Kernel Issue Emergency Reboot

     Sorry I had to do an emergency reboot on servers today.  I discovered what caused this morning’s crash and it was a bug in the kernel I was running that caused it to not recover resources as processes exited and new ones were created, so it would continue to eat memory until it ran out then crash and reboot.

     I don’t know if this present kernel is trouble free but I do know it does not have this particular problem and NFS seems to work correctly in it, which has been the main reason for all the kernel experimentation lately.

Mail Servers

      After I installed a newer version of fail2ban on the client mail server, the attackers were no longer successful at overloading the machine as it was able to keep up with changing attacking IP addresses.

      Now they are attacking our incoming mail servers, and although they are increasing the load on these machines they can not elicit login credentials from these machines as they are not setup for authentication.

     I am installing the newer fail2ban on these machines to get the loads down as with the client server.

Client Mail Server Under Attack

     The client mail server is still under attack.  The attack consists of a botnet that is trying to elicit login and password for users by brute force methods using postfix auth.  So far a little over 3,000 IP addresses are blocked but fail2ban can’t work fast enough to get them all in real time.

Reboots and DDoS

     Iglulik spontaneously rebooted again this morning, still no idea what is causing this.

     Mail was under a DDoS attack as of around 9:30 this morning, still ongoing at 10AM, fail2ban is essentially saturated locking out attacking IPs as fast as it can.  Load is heavy but server is still functional but a bit slower than normal.

NFS on Linux

     I’ve had problems with NFS on Linux basically forever, and it became significantly better AND worse under NFSv4.  It got better in that locking mostly works under version 4.2, so things like alpine work correctly where the mail spool is NFS mounted.  It got worse in that sometimes mounts fail to mount, especially if a server goes away and returns.
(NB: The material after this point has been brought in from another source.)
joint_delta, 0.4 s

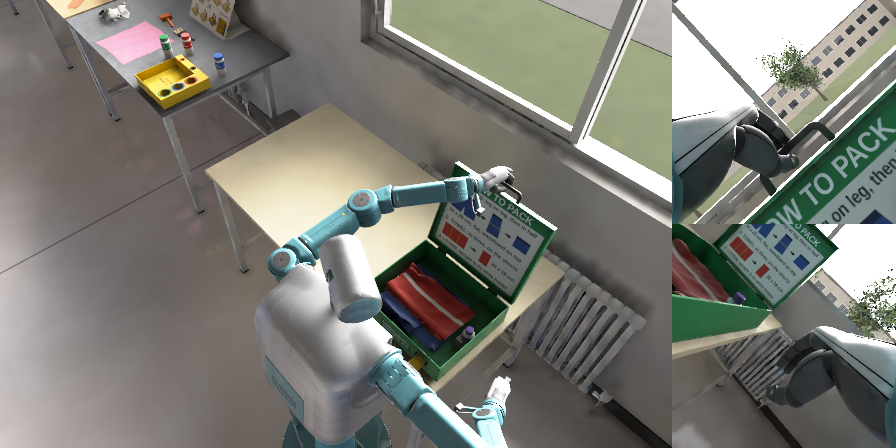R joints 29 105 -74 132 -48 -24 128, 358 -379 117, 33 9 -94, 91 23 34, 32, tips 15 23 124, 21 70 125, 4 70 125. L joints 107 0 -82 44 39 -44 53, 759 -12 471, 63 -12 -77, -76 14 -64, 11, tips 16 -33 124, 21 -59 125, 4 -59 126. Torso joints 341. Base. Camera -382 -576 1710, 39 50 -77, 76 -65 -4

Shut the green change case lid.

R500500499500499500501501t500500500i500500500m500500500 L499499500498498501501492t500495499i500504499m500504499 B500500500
     I noticed recently that this is a much larger problem with servers that have a lot of entries in /etc/exports.  This lead me to investigate whether there might be a limit on the file size.  Well, I did not find a limit but I did find that the sanctioned method of exporting the same file system to multiple hosts was to put all the hosts on the same line separated by a space and each host followed up by options, where I had had each host on a separate line.
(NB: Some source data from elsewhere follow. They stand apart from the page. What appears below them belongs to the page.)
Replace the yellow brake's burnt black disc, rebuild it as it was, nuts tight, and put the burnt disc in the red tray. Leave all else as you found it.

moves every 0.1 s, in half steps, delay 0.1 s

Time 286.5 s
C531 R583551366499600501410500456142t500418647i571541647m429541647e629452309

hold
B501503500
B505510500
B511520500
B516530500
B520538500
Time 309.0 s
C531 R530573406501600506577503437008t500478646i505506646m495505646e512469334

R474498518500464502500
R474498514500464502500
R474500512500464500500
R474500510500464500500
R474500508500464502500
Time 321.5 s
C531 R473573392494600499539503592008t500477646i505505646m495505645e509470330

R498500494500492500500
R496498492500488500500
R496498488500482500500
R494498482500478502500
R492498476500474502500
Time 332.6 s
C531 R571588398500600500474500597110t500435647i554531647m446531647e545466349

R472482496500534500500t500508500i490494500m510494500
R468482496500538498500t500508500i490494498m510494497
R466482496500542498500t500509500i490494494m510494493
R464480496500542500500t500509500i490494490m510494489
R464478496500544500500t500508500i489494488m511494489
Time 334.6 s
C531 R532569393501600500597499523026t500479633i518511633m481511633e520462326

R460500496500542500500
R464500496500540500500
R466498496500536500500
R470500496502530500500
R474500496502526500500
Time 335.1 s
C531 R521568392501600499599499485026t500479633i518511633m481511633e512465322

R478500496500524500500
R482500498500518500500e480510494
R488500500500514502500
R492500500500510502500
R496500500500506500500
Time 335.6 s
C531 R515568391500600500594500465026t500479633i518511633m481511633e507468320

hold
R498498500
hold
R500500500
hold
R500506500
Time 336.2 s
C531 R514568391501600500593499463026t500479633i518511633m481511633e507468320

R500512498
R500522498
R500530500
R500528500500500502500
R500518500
     So I changed the format of /etc/exports from the old form which is how SunOS expects it to be formatted one, to the form officially sanctioned by Linux and will see if that helps.

2:30 Crash

     Around 2:30pm everything spontaneously rebooted.  Just prior to that our mail server had been under a DDOS attack by a botnet, fail2ban had been working hard to lock out attacking IPs, still the load on the machine was 800, and while I was trying to chase that everything crashed.

     When things came back up, NFS did not work right, mail had quota on the /root partition AND had mounted it read-only.

     I’ve got the physical hosts, web server, mail infrastructure, and ubuntu shell server up and running, I am working on checking the rest of the servers for proper NIS/NFS connectivity.

Iglulik Status

     Sorry the downtime was longer than anticipated.  I ran many stress tests and was not able to get the machine to error, freeze, overheat, or otherwise act up.

     First, I upgraded the BIOS because experience has taught me that newer Asus BIOS software is generally more stable than old Asus software.  On my workstation I had to set the CPU core at 1.39v to be stable at 5Ghz with the older BIOS, the newest allowed me to reduce that to .95v which is easier on the CPU.

     The BIOS has a function where you can save the configuration to a thumb drive and generally you want to do this before an update because it erases all the settings.  It saved just fine but the new BIOS would not read the file created by the old so I had to reconfigure everything by hand.

     I did find some less than optimal settings, for example I had decode above 4G disabled, the problem with this is that it forced Linux to use bounce buffers rather than the hardware DMA’ing directly into the location where the data is required or from it, thus making I/O less efficient, so I fixed that.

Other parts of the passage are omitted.